KEPAHLAWANAN DAN SYAHIDNYA JA’FAR BIN ABU THALIB
Lalu komandan perang dipegang Ja’far bin Abu Thalib.
Ja’far bertempur dengan gagah berani sambil memegang bendera pasukan.
Sahabat yang tampan ini bertempur hebat di atas kudanya. Ketika
pertempuran makin sengit, kudanya terkena senjata musuh. Ja’far
terlempar. Ia segera kembali bertempur lagi. Sampai akhirnya, ada
pasukan Romawi yang menebas tangan kanannya hingga putus. Darah suci
pahlawan Islam tertumpah ke bumi.
Lalu bendera dipegang tangan kanannya. Rupanya
pasukan Romawi tidak rela bendera itu tetap berkibar. Tangan kanannya
pun ditebas hingga putus. Kini ia kehilangan dua tangannya. Yang tersisa
hanyalah sedikit lengan bagian atas. Dalam kondisi demikian, semangat
beliau tidak surut, ia tetap berusaha mempertahankan bendera dengan cara
memeluknya sampai beliau gugur oleh senjata lawan. Ada diantara mereka
yang menyerang Ja’far dan membelah tubuhnya menjadi dua.

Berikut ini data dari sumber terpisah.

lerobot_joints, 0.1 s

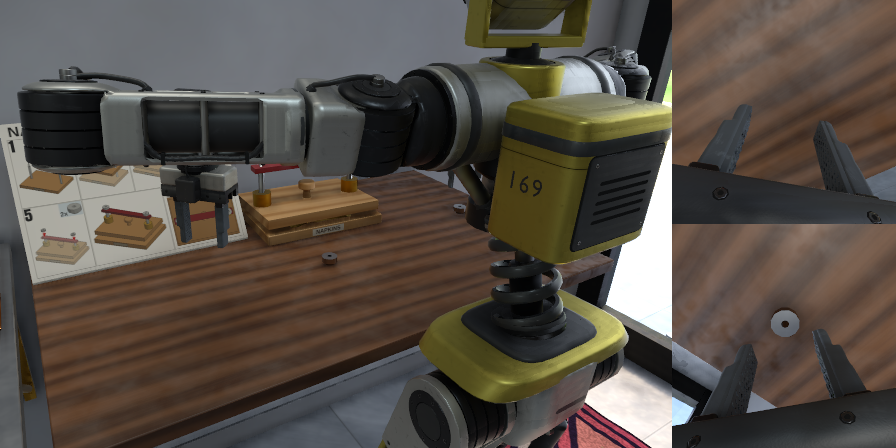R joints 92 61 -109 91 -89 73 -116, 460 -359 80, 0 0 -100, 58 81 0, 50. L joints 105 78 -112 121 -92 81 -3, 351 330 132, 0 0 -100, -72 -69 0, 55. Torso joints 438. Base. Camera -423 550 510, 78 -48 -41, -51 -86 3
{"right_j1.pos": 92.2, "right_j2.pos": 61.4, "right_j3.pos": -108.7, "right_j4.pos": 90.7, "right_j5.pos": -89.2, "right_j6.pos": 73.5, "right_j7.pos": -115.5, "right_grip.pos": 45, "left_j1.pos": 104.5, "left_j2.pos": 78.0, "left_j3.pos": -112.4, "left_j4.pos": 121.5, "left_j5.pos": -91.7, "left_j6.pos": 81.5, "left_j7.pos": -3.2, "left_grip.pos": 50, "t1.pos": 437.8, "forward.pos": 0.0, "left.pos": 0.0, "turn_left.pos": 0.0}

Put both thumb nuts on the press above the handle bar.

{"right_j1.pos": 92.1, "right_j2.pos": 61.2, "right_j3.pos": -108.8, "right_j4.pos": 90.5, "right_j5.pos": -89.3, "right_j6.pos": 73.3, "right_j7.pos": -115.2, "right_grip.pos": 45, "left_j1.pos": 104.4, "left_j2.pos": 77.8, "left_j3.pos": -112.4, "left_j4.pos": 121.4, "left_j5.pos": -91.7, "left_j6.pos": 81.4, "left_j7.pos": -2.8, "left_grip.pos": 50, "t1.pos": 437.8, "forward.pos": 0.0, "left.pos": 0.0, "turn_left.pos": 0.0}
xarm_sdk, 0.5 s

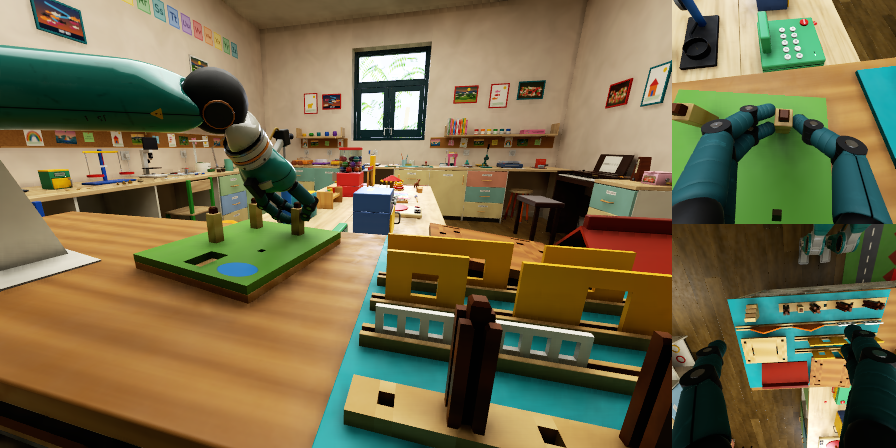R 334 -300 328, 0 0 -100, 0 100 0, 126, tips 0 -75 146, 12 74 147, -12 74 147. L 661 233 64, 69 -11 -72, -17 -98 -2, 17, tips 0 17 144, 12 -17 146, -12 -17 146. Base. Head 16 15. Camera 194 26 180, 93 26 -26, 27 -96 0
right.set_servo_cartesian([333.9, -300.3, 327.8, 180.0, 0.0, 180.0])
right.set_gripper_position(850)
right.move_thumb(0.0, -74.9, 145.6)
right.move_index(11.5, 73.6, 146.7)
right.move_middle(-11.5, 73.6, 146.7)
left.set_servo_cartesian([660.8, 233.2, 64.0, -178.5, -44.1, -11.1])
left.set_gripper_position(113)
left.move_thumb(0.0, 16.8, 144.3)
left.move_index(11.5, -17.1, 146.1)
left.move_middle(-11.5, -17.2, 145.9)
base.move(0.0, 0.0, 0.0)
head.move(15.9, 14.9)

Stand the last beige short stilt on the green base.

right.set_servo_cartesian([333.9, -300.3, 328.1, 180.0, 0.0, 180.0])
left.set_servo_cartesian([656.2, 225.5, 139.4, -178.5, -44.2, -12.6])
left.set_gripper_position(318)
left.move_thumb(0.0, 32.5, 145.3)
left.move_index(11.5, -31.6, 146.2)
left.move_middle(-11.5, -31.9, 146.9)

Berdasarkan keterangan Ibnu Umar Radhiyallâhu ‘anhu,
salah seorang saksi mata yang ikut serta dalam perang itu, terdapat
tidak kurang 90 luka di bagian tubuh depan beliau akibat tusukan pedang
dan anak panah.
KEPAHLAWANAN DAN SYAHIDNYA ABDULLAH BIN RAWAHAH
Ketika ia bertempur sebagai seorang prajurit, ibnu Rawahah ini
menerjang ke muka dan ke belakang, ke kiri dan ke kanan tanpa ragu-ragu
dan perduli. Sekarang setelah menjadi panglima seluruh pasukan yang akan
dimintai tanggung jawabnya atas hidup mati pasukannya, demi terlihat
kehebatan tentara romawi seketika seolah terlintas rasa kecut dan
ragu-ragu pada dirinya. Tetapi saat itu hanya sekejap, kemudian ia
membangkitkan seluruh semangat dan kekutannya dan melenyapkan semua
kekhawatiran dari dirinya, sambil berseru:
“Aku telah bersumpah wahai diri, maju ke medan laga
Tapi kenapa kulihat engkau menolak syurga …..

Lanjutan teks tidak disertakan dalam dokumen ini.